Moment: Building with hands and hearts

Moment: Building with hands and hearts

February 21st, 2011 by John Rawlston in News

Staff photo by John Rawlston/Chattanooga Times Free Press - Bob Neely, right, coordinator of Neighborhood Helpers, works with other members to build a wheelchair ramp for a home in Hixson. Working underneath the ramp is Glenn Leming, while Rick Nunley, Sam Petty, Nelson Bennett and Bill Schmid, from left, help hold the ramp in place. The interdenominational Christian group makes home repairs and builds wheelchair ramps for people in need in the North Hamilton County area

Often, they have lived lives of service, helping friends, neighbors and family members without being asked.

Years go by, and situations can change.
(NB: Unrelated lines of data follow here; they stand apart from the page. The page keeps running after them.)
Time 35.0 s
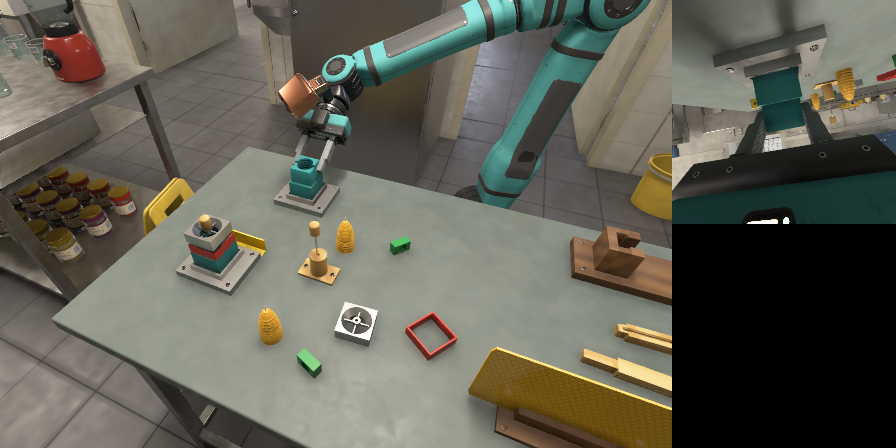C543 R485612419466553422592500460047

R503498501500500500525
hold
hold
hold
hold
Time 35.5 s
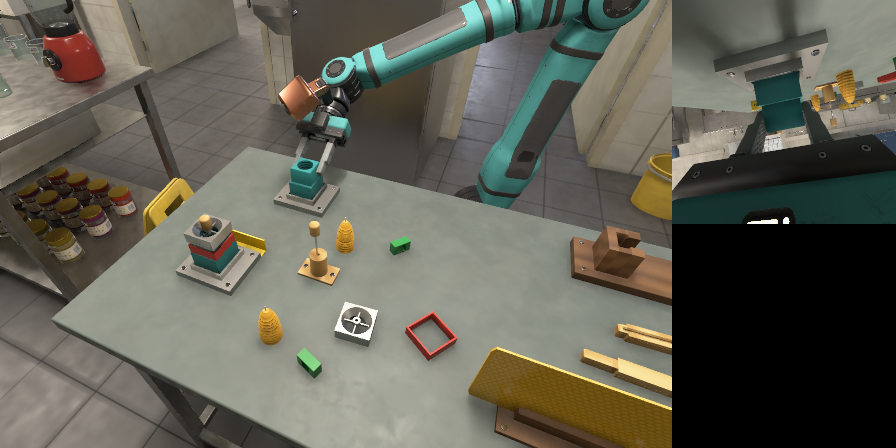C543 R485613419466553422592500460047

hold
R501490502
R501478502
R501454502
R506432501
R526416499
When living on a fixed income, living alone or living with a devastating accident or disease, everyday maintenance of a home can become suddenly impossible.

"It's somewhat embarrassing in a way, I think, to all of us" to have to ask for help, said Bob Neely, coordinator of Neighborhood Helpers Volunteer Ministry of Soddy-Daisy. "It's amazing how bad a condition somebody will be in and nobody knows it. Neighbors, relatives, whatever. We get so busy, we don't look around us."

Neighborhood Helpers is an interdenominational, nonprofit volunteer ministry that works to remedy this type of situation.

"We don't belong to any particular church. We ask people that want to volunteer just to have a heart that they want to do it with," said Neely. "The pay is rather cheap, but the blessings are many."

The group is comprised mostly of retired men "with wives that want to get us out of the house," Neely said.

Neighborhood Helpers works with churches in the Soddy-Daisy, Hixson and North Hamilton County areas, and also with Senior Neighbors of Soddy-Daisy, to identify people who need their services.

"We feel like the Lord provides us with our leads, one way or the other," Neely said, "as well as our volunteers and also even the funding."

Through a screening process, they accept jobs when a person on a fixed income needs a repair or has a job he cannot afford, "whatever needs to be done to make the house warm, safe, livable," Neely said.

Neely would love to see others take up the idea.

"It's a wonderful outreach for a church," he said. "There's nothing proprietary about it. We would be glad to help anybody in a community try to get theirs off the ground."